Addition of levosimendan to overcome acute cardiogenic shock-Paving the way for later heart transplantation-A first case report.

Treatment of refractory cardiogenic shock has poor outcome. Levosimendan addition may help to achieve hemodynamic stabilization and improve conditions to where further treatment options such as listing for heart transplantation may become possible.

INTRODUCTION

Cardiogenic shock is associated with high mortality. Pharmacologic treatment options are limited, and mechanical circulatory support implies risks. There is need for novel pharmacological approaches. We report a unique case of a 57‐year‐old in cardiogenic shock with multiorgan failure. Intravenous levosimendan application resulted in hemodynamic stabilization and allowed heart transplantation.

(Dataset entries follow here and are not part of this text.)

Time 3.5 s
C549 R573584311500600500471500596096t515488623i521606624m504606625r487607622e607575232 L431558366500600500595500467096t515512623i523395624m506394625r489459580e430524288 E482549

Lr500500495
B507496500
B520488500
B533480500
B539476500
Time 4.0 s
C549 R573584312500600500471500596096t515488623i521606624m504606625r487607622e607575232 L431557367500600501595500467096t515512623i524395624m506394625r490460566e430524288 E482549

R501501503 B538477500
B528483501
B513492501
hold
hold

Acute heart failure and cardiogenic shock are challenging diseases in daily clinical practice and remain associated with high mortality rates. There are currently no consistent treatment strategies for these patients, because individual patient characteristics vary widely. This means that recommendations for the optimal treatment of this patient cohort are scarce.

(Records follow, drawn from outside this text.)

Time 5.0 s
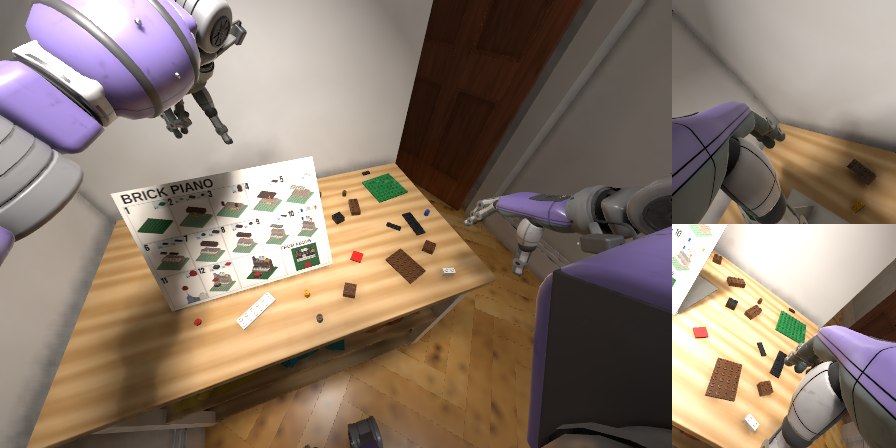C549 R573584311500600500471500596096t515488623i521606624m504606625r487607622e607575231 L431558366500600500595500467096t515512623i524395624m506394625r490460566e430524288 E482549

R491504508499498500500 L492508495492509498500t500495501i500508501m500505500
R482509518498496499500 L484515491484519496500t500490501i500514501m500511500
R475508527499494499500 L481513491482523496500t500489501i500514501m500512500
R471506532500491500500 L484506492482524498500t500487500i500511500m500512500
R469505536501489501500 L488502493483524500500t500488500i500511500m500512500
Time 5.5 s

This is a relevant topic because there are limited pharmacologic treatment options for cardiogenic shock, and the use of mechanical circulatory support is associated with risk of infection, bleeding, and vessel or nerve injury. Therefore, alternative treatment options and strategies are needed, especially to manage hypoperfusion syndrome, where use of catecholamines is unavoidable but accompanied by well‐documented side effects. Alternatives to catecholamines are preferred, such as the calcium sensitizer levosimendan. Use of levosimendan is the subject of debate, because this agent appears to be a novel and promising approach to treatment, but no large study has yet been able to demonstrate significant advantages with levosimendan treatment.

The goals of therapy in cardiogenic shock are to overcome hypoperfusion syndrome (restoring sufficient tissue perfusion), maintain cellular function, preserve cardiac function, and stabilize hemodynamics. While there is debate over the beneficial long‐term effects of levosimendan, nothing is known about the potential benefits of adding levosimendan to overcome cardiogenic shock, and perhaps stabilize a patient for long enough to allow alternative approaches of treatment (eg heart transplantation).

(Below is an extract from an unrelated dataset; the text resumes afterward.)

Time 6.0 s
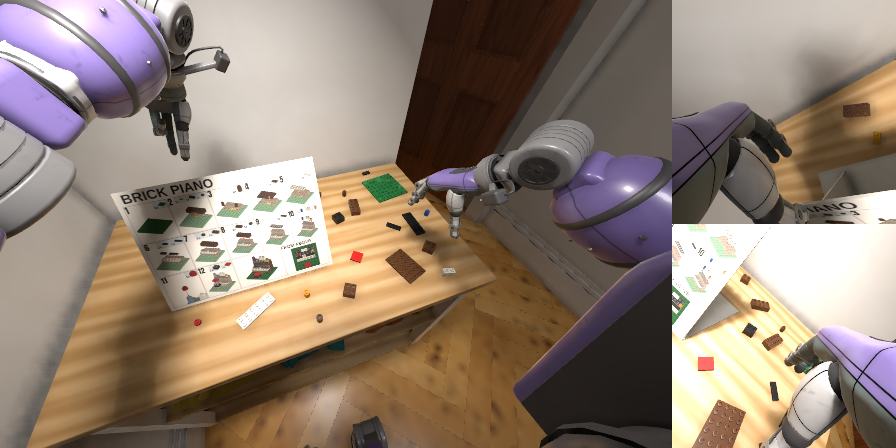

To provide some information on the use of levosimendan as an add‐on therapy to manage cardiogenic shock, we present the case of an adult male patient with worsening of heart failure resulting in therapy‐refractory cardiogenic shock whose clinical condition stabilized after the addition of levosimendan, meaning that the patient could be bridged to successful heart transplantation.

CASE HISTORY

The patient was a 57‐year‐old male with end‐stage ischemic heart failure based on a history of extended anterior myocardial infarction resulting in ventricular fibrillation and cardiopulmonary resuscitation 9 years ago. History also included resuscitation after ischemia‐related sudden cardiac death and revascularization (urgent coronary artery bypass graft surgery using a left internal mammary artery graft onto the left anterior descending artery and a vein graft onto the ramus posterolateralis sinister artery). Subsequently, a primary‐prophylactic implantable cardioverter‐defibrillator (ICD) was implanted because echocardiography revealed a left ventricular ejection fraction (LVEF) of 30%. Despite this, the patient continued to experience shortness of breath, with moderate‐to‐severe mitral and tricuspid valve regurgitation. Medical history was also significant for persistent atrial fibrillation and chronic renal failure.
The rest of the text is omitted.